By Jung Sung-ki
Staff Reporter
Park Seh-jik, chief of the country's largest conservative veterans' association, died Monday of acute pneumonia. He was 76.
Park was hospitalized June 29 after his health deteriorated due to overwork following ceremonies marking the 59th anniversary of the outbreak of the 1950-53 Korean War, the Korea Veterans' Association said in a news release.
A funeral service will be held at the Asan Medical Center in Seoul Friday, it said. Park is survived by his wife, two sons and a daughter.
A retired Army major general, Park served as chairman of the 1988 Seoul Olympics Organizing Committee and a committee for the organization of the 2002 FIFA World Cup jointly held in South Korea and Japan.
He also held top government posts, including senior presidential secretary for security affairs between 1976 and 1979, director of the Agency for National Security Planning ― the predecessor of the National Intelligence Service ― sports minister and minister of government administration.
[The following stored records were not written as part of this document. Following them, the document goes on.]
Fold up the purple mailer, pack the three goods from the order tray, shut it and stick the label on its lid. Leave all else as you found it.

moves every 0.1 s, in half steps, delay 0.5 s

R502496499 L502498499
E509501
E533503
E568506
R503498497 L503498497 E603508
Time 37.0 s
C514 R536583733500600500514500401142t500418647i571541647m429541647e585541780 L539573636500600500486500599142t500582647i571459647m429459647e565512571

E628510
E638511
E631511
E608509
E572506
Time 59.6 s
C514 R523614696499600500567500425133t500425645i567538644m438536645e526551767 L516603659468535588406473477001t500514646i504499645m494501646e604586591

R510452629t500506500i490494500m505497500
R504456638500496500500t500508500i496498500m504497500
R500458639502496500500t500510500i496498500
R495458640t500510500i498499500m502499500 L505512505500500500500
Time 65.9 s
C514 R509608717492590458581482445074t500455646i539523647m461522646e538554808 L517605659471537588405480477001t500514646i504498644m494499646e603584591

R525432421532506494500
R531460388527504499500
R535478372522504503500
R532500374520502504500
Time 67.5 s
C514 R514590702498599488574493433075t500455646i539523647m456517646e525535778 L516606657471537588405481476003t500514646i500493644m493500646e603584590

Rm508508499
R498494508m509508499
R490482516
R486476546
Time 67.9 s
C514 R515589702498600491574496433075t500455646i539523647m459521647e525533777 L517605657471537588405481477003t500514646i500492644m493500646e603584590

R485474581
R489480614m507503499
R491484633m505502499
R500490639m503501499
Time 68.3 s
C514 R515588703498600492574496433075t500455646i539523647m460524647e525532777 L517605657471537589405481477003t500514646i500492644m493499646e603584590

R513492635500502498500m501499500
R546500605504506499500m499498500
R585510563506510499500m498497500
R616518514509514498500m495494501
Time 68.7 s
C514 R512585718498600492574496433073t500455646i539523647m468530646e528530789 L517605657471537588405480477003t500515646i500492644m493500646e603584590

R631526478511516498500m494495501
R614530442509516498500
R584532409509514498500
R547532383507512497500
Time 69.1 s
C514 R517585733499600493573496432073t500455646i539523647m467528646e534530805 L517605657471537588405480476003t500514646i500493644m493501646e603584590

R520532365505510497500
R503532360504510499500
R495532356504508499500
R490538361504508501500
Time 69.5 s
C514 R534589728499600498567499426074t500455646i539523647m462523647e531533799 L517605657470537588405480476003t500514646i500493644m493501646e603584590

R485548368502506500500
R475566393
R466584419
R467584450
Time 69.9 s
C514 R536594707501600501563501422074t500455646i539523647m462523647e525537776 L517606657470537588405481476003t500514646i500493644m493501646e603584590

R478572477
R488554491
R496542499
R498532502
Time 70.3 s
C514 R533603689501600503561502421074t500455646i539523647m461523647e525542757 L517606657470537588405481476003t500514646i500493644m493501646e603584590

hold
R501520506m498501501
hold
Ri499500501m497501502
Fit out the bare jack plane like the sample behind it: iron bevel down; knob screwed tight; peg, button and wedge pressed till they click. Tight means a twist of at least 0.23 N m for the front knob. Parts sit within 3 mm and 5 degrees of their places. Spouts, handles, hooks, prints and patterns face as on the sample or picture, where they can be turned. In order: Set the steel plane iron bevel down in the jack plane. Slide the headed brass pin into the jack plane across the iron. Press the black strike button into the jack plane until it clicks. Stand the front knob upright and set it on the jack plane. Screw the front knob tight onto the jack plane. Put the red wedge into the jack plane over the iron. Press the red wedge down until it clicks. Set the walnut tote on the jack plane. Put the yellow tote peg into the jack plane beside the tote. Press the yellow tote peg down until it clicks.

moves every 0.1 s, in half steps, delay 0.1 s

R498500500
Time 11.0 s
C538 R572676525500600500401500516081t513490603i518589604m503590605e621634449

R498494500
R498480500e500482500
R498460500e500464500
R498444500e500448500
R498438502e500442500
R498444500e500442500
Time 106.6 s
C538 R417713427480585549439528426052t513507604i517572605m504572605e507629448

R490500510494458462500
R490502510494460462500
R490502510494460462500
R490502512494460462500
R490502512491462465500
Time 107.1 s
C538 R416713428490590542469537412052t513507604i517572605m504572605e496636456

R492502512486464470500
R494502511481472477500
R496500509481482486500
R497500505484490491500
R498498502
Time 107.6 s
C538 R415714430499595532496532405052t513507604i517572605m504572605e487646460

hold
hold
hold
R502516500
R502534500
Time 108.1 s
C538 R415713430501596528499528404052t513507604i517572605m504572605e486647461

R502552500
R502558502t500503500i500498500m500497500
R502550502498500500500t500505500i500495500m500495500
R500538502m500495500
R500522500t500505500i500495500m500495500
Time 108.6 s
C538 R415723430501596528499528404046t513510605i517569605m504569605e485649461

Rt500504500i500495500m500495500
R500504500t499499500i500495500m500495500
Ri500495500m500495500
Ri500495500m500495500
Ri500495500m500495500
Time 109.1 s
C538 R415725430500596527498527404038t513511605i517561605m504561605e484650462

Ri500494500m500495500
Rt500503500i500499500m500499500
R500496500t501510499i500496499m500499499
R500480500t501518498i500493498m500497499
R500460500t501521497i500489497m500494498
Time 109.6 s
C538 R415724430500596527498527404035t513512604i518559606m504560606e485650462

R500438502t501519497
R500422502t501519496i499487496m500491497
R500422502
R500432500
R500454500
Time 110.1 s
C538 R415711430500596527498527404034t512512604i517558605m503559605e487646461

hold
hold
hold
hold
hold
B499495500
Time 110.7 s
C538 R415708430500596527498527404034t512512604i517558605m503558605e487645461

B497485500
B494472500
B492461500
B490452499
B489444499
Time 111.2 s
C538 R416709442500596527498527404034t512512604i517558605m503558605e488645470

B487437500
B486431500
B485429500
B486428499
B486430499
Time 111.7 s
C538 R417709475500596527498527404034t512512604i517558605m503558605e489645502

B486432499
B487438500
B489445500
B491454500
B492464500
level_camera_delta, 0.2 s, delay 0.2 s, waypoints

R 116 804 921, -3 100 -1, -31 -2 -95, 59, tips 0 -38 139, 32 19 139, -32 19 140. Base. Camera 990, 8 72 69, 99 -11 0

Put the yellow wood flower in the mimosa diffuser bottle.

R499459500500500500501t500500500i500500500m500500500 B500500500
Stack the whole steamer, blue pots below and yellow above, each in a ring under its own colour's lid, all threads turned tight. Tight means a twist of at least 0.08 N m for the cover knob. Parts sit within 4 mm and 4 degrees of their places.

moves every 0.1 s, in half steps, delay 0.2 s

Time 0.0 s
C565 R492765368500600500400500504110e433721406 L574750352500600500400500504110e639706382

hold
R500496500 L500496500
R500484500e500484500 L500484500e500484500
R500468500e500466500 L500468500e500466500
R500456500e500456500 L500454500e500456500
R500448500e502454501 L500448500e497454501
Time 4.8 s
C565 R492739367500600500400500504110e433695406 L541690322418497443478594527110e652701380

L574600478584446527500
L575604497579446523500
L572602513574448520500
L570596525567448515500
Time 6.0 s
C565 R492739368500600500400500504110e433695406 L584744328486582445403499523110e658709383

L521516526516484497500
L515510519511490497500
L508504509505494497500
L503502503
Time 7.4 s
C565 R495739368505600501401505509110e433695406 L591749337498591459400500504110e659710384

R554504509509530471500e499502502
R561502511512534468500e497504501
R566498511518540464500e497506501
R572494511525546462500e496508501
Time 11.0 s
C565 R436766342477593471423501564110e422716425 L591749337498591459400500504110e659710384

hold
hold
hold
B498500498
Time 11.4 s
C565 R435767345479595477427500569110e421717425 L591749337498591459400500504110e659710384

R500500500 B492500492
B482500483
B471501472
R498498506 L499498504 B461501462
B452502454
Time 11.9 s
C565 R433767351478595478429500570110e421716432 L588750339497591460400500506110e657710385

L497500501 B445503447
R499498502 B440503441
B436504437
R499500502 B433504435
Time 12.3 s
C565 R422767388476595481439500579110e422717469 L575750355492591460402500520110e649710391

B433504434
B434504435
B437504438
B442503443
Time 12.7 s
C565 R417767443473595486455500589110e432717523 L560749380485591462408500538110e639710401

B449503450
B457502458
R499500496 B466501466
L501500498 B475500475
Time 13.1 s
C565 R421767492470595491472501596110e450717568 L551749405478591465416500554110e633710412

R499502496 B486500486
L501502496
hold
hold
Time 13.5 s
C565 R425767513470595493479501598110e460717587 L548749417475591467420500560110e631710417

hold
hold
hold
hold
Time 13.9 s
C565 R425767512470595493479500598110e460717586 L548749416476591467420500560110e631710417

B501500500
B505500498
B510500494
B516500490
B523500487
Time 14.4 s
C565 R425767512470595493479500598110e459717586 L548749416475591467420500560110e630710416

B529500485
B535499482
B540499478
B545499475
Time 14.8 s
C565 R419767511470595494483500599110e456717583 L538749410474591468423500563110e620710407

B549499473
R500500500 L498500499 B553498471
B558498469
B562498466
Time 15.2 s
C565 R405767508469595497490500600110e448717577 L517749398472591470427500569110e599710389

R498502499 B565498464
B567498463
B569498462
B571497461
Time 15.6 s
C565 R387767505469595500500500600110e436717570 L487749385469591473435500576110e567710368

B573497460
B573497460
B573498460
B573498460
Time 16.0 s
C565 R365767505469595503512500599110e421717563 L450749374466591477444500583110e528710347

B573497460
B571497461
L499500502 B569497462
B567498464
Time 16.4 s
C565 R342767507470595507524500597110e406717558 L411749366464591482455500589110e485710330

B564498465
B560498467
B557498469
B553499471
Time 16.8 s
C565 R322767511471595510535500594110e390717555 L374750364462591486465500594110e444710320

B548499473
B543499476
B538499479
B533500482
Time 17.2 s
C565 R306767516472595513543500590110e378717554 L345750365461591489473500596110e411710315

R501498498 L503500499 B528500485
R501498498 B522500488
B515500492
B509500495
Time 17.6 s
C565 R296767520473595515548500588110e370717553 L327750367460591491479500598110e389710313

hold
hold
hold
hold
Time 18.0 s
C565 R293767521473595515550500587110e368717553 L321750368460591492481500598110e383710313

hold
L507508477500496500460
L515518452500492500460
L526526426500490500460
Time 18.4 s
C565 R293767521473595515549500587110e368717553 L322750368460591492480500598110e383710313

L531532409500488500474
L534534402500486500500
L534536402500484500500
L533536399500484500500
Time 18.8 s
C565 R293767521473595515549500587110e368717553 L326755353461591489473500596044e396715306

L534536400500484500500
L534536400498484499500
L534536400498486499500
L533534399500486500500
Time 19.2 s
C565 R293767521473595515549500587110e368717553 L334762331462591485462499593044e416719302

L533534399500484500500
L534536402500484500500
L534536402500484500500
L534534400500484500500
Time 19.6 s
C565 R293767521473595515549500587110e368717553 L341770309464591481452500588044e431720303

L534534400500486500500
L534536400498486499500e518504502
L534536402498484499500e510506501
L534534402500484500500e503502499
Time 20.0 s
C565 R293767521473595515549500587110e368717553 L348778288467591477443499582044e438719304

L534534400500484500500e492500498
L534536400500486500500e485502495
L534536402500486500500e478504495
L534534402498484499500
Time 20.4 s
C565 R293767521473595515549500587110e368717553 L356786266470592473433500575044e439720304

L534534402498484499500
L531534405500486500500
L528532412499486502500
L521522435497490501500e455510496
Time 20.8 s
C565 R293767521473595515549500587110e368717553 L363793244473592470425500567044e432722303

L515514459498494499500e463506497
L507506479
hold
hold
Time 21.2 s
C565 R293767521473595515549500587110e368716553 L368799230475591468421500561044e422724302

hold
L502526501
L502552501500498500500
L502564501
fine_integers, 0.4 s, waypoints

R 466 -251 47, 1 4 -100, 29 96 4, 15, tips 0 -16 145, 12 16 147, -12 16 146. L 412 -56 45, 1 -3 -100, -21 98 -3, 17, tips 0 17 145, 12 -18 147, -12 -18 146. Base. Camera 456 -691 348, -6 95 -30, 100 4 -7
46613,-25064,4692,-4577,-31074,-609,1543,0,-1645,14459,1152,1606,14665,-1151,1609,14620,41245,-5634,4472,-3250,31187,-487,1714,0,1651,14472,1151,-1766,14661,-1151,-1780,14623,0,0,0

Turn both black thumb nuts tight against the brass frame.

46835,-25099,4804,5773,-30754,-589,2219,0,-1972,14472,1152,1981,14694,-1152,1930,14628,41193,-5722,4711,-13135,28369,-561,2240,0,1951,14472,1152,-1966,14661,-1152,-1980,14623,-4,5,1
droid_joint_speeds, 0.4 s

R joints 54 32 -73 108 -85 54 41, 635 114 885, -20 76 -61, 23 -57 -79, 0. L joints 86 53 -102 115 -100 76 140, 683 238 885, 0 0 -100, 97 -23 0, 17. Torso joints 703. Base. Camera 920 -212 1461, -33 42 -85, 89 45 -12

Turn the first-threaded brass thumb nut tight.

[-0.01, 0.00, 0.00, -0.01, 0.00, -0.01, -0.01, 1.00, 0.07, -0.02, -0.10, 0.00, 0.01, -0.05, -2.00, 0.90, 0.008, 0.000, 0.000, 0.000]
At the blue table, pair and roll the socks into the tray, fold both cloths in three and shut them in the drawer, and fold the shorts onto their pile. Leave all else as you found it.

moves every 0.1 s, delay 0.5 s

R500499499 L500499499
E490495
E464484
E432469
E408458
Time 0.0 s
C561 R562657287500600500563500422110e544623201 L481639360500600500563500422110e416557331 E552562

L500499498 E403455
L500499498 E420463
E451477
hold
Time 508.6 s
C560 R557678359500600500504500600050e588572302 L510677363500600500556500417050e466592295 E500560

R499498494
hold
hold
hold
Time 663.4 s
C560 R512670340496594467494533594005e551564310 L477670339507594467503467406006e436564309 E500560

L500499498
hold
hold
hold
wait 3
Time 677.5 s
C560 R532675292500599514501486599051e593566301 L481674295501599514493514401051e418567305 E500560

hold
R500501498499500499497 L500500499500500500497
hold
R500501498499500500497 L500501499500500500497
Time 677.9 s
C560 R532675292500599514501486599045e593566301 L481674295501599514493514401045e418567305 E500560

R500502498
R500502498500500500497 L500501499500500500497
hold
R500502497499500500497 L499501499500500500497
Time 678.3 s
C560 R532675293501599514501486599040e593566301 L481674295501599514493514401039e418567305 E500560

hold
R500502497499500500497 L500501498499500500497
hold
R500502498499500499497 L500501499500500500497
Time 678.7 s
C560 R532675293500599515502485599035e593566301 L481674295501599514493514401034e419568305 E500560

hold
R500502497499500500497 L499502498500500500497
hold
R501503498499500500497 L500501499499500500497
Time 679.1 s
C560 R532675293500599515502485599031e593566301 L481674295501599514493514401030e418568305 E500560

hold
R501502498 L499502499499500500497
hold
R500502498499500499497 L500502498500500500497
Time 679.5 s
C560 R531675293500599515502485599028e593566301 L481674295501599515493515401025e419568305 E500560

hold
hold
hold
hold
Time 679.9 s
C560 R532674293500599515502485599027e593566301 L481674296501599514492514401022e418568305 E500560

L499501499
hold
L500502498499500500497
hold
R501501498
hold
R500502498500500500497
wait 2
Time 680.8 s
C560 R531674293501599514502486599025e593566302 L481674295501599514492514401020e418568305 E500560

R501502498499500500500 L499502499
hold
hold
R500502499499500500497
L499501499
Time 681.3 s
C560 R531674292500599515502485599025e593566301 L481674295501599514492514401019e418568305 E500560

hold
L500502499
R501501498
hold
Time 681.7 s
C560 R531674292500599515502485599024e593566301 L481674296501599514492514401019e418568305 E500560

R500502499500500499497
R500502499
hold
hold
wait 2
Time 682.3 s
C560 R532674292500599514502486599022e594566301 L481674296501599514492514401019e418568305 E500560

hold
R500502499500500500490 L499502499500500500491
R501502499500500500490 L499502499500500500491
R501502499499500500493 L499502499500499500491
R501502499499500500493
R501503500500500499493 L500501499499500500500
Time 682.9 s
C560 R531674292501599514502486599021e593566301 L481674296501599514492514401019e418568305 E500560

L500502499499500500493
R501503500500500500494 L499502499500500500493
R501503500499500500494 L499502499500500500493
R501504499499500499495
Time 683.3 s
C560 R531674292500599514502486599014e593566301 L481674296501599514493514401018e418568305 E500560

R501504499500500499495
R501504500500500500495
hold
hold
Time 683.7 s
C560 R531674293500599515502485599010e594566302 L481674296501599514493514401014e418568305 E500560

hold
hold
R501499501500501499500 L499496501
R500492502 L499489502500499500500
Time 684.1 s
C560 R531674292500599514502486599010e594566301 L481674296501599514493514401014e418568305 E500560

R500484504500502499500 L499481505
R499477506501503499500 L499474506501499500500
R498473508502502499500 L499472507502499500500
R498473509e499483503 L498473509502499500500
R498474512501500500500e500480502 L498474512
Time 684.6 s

He worked as Seoul mayor from 1990 to 1991.
He was reelected as chief of the association last April. He was a vocal critic of previous liberal governments' engagement policies toward North Korea.
Park led a nationwide campaign to reschedule the timeline for the planned transition of wartime operational control from the United States to South Korea, citing the North's lingering nuclear and missile threats.